Laboratory of Nutrition and Endocrinology, National Institute of Arthritis and Metabolic Diseases, National Institutes of Health, Bethesda, Maryland

Liver fatty acid changes were studied during the development of an uncomplicated protein deficiency and in protein deficiency complicated by the addition of 0.30% methionine to the protein-free diet. (Only slightly fatty livers are produced in uncomplicated protein deficiency, whereas very fatty livers are produced by including methionine or cystine in a protein-free diet.) In general the fatty acid changes in adult male rats fed either diet followed similar patterns, although the extent of the changes was different. The increase in liver fatty acids could be accounted for almost entirely by elevations in palmitate, oleate, and linoleate. When dietary fat (corn oil) was omitted, however, the contribution by linoleate was depressed almost completely, being substituted for by palmitoleate and oleate.
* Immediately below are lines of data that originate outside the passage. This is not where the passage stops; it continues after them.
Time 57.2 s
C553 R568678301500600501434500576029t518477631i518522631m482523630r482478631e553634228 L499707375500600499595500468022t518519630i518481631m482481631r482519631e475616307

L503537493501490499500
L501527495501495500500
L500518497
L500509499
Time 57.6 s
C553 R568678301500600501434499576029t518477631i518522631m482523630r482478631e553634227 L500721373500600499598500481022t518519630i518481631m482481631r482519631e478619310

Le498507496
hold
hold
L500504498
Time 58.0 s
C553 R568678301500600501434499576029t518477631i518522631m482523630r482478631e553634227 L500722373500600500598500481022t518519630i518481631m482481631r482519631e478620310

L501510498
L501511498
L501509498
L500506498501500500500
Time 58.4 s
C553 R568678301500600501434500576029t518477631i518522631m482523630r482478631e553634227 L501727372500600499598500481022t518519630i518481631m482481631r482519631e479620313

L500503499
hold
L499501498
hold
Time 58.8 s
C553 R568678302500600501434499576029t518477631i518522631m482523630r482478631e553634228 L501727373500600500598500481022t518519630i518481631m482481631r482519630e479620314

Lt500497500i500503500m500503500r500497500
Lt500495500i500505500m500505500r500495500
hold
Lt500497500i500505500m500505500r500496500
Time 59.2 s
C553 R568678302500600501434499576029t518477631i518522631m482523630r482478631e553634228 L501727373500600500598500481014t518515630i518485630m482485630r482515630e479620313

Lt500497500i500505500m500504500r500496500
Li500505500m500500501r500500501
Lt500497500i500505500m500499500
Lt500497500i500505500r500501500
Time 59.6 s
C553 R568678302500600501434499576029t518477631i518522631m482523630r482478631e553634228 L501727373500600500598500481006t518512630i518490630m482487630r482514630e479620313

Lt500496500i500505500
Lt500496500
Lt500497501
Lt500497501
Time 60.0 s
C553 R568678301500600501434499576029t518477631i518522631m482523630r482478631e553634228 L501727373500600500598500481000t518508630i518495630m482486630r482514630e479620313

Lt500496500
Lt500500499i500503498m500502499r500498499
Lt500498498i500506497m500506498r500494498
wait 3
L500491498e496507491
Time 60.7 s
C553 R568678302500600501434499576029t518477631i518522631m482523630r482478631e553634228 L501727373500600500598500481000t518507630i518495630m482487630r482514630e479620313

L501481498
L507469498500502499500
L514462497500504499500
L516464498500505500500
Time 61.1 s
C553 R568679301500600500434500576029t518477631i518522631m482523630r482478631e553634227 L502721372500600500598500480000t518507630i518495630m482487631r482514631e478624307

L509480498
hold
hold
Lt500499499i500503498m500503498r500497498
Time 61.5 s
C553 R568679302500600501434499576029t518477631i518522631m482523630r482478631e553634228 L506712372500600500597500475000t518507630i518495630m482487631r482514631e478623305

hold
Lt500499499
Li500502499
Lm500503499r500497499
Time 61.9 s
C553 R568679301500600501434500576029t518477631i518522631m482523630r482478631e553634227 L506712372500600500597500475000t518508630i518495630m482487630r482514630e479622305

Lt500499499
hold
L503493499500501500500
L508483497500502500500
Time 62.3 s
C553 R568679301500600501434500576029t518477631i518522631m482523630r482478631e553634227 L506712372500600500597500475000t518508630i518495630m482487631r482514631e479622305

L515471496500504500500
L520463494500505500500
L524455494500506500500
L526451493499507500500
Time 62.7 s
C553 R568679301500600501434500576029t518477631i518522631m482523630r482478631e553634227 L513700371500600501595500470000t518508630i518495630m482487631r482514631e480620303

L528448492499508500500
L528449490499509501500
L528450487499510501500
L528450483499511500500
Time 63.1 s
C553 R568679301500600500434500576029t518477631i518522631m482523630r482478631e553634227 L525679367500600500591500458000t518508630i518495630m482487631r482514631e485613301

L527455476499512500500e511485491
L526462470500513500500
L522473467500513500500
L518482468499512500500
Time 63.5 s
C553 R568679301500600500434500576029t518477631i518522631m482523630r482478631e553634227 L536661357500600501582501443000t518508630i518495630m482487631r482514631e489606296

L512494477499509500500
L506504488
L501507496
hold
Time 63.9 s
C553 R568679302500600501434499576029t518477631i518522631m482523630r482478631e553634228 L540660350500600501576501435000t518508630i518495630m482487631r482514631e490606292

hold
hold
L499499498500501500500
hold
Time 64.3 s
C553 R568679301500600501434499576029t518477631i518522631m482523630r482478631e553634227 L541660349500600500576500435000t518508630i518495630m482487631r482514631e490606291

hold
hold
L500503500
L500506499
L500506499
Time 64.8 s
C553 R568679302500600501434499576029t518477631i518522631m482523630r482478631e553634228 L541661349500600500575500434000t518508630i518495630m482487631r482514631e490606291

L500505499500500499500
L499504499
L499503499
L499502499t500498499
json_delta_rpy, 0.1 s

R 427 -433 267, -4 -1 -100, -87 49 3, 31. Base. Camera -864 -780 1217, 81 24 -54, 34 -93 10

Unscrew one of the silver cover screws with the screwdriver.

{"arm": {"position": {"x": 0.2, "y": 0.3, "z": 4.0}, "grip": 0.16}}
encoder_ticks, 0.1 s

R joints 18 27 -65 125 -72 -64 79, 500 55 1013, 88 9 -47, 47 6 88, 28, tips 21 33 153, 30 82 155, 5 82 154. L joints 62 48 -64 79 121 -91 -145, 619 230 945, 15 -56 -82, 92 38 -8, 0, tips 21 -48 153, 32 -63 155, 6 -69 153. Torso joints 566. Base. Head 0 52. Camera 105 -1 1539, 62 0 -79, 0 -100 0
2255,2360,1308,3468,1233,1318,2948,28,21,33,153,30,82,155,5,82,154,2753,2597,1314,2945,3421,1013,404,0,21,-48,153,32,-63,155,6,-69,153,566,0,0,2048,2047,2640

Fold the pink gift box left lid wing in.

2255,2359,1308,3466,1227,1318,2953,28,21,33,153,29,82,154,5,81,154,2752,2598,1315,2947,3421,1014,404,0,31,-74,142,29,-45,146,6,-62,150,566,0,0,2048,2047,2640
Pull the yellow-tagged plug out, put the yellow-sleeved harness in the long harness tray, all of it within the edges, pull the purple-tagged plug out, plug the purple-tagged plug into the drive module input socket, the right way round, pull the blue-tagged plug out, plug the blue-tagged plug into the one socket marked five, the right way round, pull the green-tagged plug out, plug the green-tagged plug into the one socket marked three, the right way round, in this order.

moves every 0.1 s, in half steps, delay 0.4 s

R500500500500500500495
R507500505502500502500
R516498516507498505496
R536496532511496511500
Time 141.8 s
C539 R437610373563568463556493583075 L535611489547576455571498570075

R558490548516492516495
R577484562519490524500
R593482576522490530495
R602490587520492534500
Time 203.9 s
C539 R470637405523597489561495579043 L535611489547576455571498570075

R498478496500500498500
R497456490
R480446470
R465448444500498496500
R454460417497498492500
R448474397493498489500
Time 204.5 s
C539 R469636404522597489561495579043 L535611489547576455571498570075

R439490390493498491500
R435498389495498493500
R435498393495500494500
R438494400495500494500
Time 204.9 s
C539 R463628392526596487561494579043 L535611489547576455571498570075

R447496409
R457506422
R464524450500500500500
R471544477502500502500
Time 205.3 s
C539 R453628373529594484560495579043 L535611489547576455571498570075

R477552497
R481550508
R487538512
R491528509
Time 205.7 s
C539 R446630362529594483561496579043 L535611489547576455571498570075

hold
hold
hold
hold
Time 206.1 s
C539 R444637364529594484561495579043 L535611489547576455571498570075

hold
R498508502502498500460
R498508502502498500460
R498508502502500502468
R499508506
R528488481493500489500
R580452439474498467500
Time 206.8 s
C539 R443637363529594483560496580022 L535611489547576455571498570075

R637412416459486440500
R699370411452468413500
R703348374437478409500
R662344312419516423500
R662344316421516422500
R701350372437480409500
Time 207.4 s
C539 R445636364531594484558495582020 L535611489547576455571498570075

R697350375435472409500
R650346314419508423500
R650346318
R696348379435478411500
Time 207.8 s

Significant loss of all fatty acids from the phospholipid fraction occurred. The presence of methionine in the protein-free diet in general protected against the loss of fatty acids from this fraction. Palmitoleate and oleate substituted for linoleate in the phospholipid fraction when dietary corn oil was omitted. The fat in the fatty livers produced by methionine or cystine was accounted for almost entirely by marked increases in neutral lipid palmitate, oleate, and linoleate. Cystine, methionine, and valine fed in the protein-free diet increased arachidonate concentration in the neutral lipid fraction, whereas leucine depressed it almost completely. When protein repletion was begun, all fatty acids except linoleate and arachidonate returned to extremely high values in the livers of the protein-free rats and to a much less extent in livers of the rats previously fed methionine in the protein-free diet. These studies suggest the following general conclusions: An as yet unknown mechanism allows the production of fatty livers when methionine is present in a protein-free ration. If linoleate is present in the diet, it accounts for a large part of the fat; but palmitoleate and oleate can substitute for linoleate. An imbalance between fat-synthesizing systems and fat-secreting systems in the liver probably accounts for a very large, transient increase in fatty acid concentrations when protein is reintroduced into the diet of protein-deficient animals. The enzyme systems involved in producing arachidonate from linoleate appear to be sharply impaired by protein deficiency. Methionine fed in a protein-deficient diet, however, almost completely prevents this effect.